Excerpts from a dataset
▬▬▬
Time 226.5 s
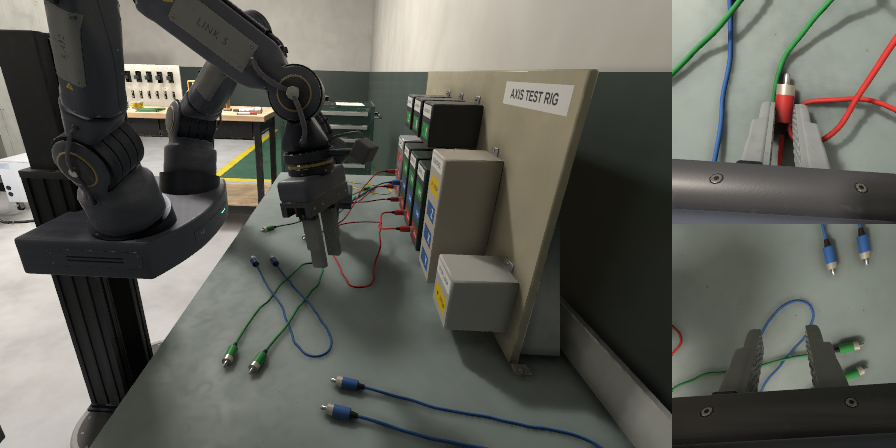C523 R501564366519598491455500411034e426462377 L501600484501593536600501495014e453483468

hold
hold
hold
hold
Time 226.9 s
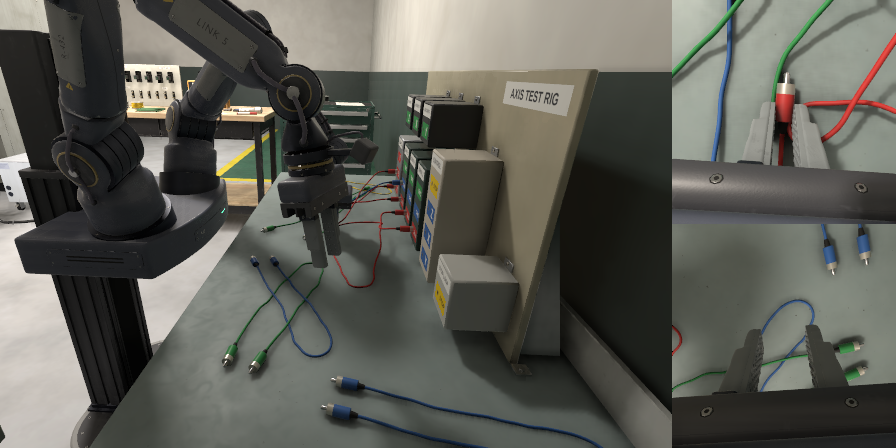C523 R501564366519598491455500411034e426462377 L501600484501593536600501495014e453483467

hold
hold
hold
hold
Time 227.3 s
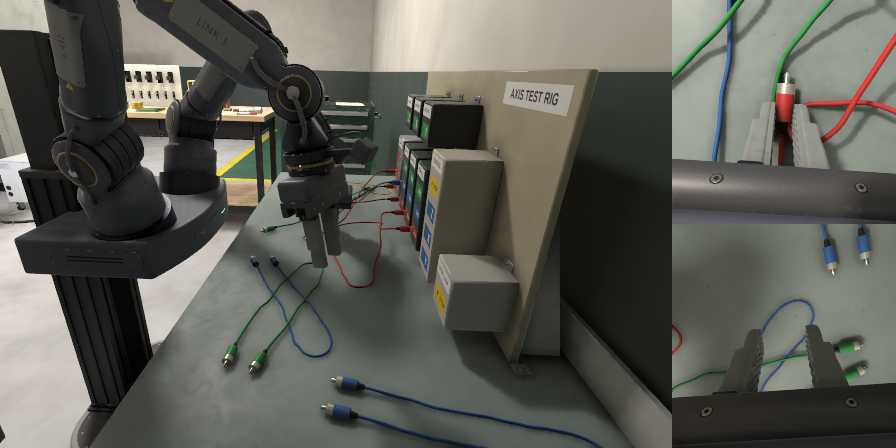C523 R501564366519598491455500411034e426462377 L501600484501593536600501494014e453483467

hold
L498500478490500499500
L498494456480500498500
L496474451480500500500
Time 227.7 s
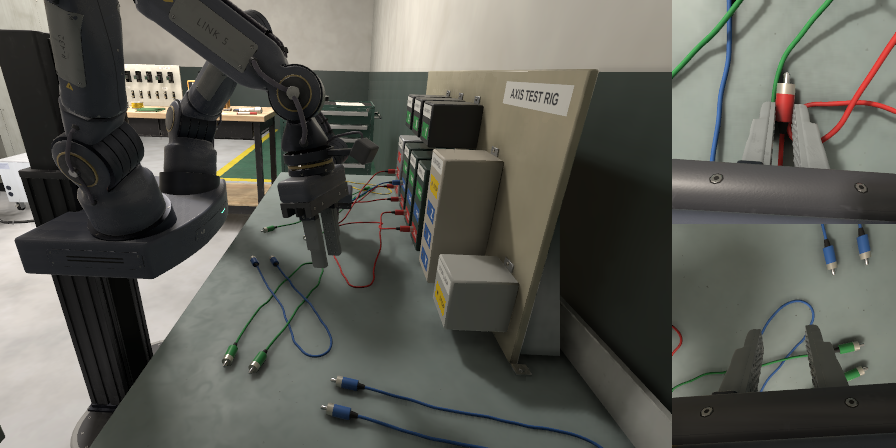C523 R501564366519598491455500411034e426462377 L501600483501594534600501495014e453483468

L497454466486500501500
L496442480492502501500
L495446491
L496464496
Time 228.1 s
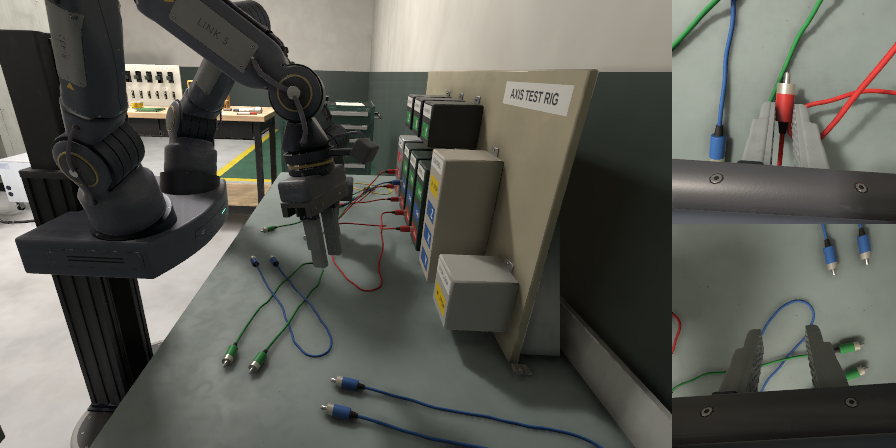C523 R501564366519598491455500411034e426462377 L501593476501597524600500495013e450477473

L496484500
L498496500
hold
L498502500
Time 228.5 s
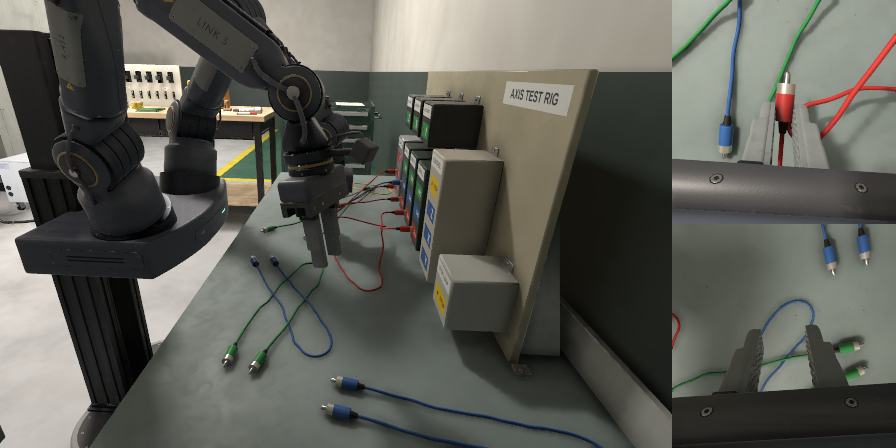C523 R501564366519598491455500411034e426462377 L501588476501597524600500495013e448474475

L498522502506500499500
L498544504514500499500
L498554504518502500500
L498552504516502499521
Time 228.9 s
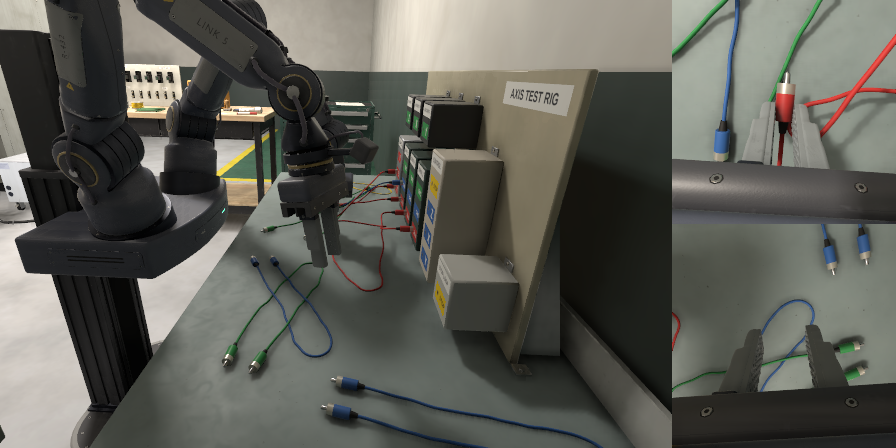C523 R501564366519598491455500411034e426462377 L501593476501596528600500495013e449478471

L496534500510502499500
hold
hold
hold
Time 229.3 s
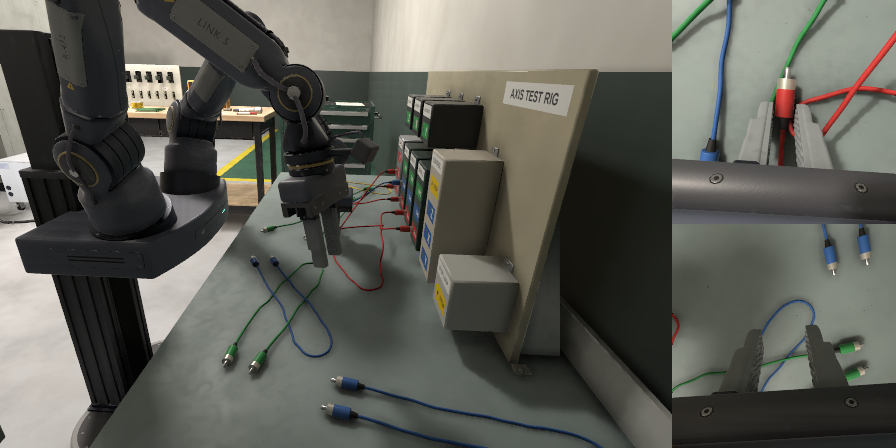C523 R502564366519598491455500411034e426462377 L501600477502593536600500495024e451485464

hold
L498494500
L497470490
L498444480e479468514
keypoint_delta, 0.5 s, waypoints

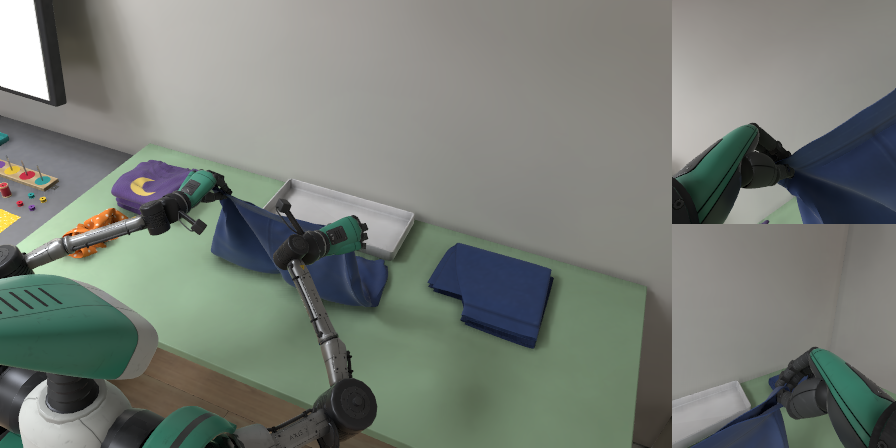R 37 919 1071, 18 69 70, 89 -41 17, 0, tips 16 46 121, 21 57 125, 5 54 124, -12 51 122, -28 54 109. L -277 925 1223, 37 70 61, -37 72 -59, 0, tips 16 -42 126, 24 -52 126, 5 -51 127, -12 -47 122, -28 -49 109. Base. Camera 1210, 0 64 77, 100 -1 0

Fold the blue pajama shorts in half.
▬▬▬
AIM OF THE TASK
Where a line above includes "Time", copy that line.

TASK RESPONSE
Time 226.5 s
Time 226.9 s
Time 227.3 s
Time 227.7 s
Time 228.1 s
Time 228.5 s
Time 228.9 s
Time 229.3 s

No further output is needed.